There was an urgency in her resistance to his drawing back from the act that was pressed upon him. There were no whispers now, and no caresses. Instinctively Guy knew there was no pleasure for her. She laughed when it was over, a soundless laugh, different from her husband’s yet it echoed that.
The room was stifling, the air gone stale, infected by the rank breath of the man who slept. Naked, she stood above him, looking down at his slumbering features, at the stubble that was beginning on his chin and neck, a dribble running from a corner of his mouth. She touched his shoulder, and for an instant his eyes opened.

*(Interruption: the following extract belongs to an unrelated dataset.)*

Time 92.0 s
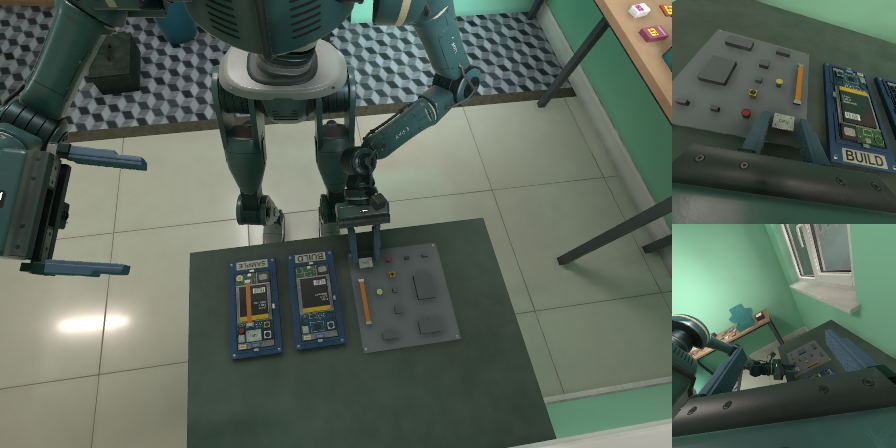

She said nothing, and he slept again. For all this — for what had happened, for what was happening still — she had returned a stranger’s gaze. Destruction was present in the room; Guy was aware of that.
She turned away, from the bed where her husband lay, from Guy. The drink she’d poured herself had not been touched. Guy watched her cross the room and close a door behind her. He heard the running of her bath.